Define/describe idField and RecordClass in Arguments list. Indicate expected units for radius.
Is there a reason you didn't use the @param[in] format here?
Jim Bosch:
I'll document the default radius and I think I'll make it throw if you pass in a float, not an angle, just to avoid the case where someone passes in a float they think will be interpreted in some other unit.
Will add the other missing arguments to the docs too.

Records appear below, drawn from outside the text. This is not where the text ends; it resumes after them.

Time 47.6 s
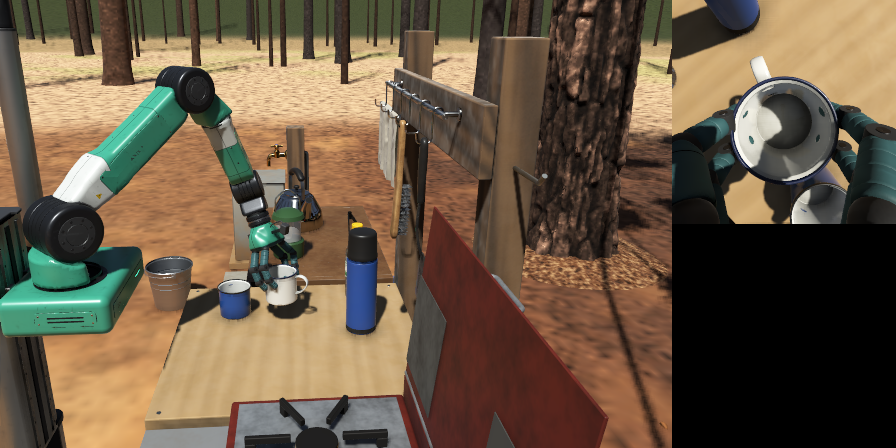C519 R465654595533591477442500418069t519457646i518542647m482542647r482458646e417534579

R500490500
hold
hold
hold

In pure Python code, I don't think we're required to use Doxygen markup, and Doxygen will handle it fine without it as long as we don't start the string with a !. I'm also aware that we'll be switching away from Doxygen to Sphinx in the near future (with yet another markup language), so this is probably actually a bit more future proof than using Doxygen markup right now.
Lauren MacArthur:
Copy that. But just to be clear, I was really wondering why you didn't use the @param[in] format here, but did use it for many functions below (e.g. build, aggregate, apply).
Jim Bosch:
Oh, I guess I didn't realize I was being inconsistent within a particular file. I don't really have a reason; it may have been code that began life as part of an IPython notebook vs. code that began life elsewhere.
If I'd seen this a moment earlier, I think I'd have fixed it because I do think consistency within a file is moderately important. But given that I've just merged it and it'll all be reformatted into restructed text soon enough, I'm just going to leave it.
Lauren MacArthur:
Would it be better to use, e.g., dataType instead of type here (since type is a python internal)?
Jim Bosch:
Will do.
Lauren MacArthur, on the class docs for GroupView:
Funny sentence construction here: "that provides an convenient operations on the"
Jim Bosch
Will remove the "an".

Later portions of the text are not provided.